In recent weeks, he may have seen what felt to him like disturbing glimpses of that future. According to reports, he was concerned that the custom GPTs that Altman announced on November 6 were a dangerous first step toward agentlike AIs. Back in June, Sutskever warned me that research into agents could eventually lead to the development of “an autonomous corporation” composed of hundreds, if not thousands, of AIs. Working together, they could be as powerful as 50 Apples or Googles, he said, adding that this would be “tremendous, unbelievably disruptive power.”

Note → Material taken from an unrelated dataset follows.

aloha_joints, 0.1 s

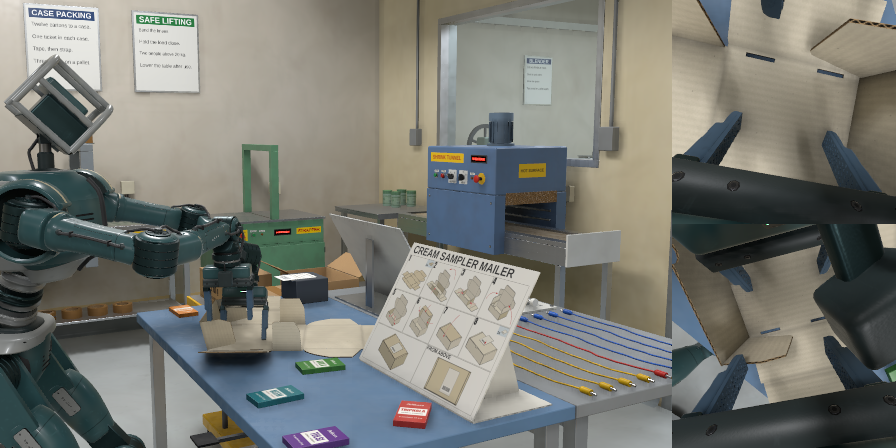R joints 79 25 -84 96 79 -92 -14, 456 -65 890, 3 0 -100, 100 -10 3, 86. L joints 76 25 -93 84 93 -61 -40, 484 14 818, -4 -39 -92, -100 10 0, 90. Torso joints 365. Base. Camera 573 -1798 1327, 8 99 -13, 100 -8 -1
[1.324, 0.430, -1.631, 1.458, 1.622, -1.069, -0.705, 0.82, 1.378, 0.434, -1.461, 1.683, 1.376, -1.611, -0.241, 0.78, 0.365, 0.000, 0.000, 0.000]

It makes a certain Freudian sense that the villain of Sutskever’s ultimate alignment horror story was a supersize Apple or Google. OpenAI’s founders have long been spooked by the tech giants. They started the company because they believed that advanced AI would be here sometime soon, and that because it would pose risks to humanity, it shouldn’t be developed inside a large, profit-motivated company. That ship may have sailed when OpenAI’s leadership, led by Altman, created a for-profit arm and eventually accepted more than $10 billion from Microsoft. But at least under that arrangement, the founders would still have some control. If they developed an AI that they felt was too dangerous to hand over, they could always destroy it before showing it to anyone.

Sutskever may have just vaporized that thin reed of protection. If Altman, Brockman, and the majority of OpenAI’s employees decamp to Microsoft, they may not enjoy any buffer of independence. If, on the other hand, Altman returns to OpenAI, and the company is more or less reconstituted, he and Microsoft will likely insist on a new governance structure or at least a new slate of board members. This time around, Microsoft will want to ensure that there are no further Friday-night surprises. In a terrible irony, Sutskever’s aborted coup may have made it more likely that a large, profit-driven conglomerate develops the first super-dangerous AI. At this point, the best he can hope for is that his story serves as an object lesson, a reminder that no corporate structure, no matter how well intended, can be trusted to ensure the safe development of AI.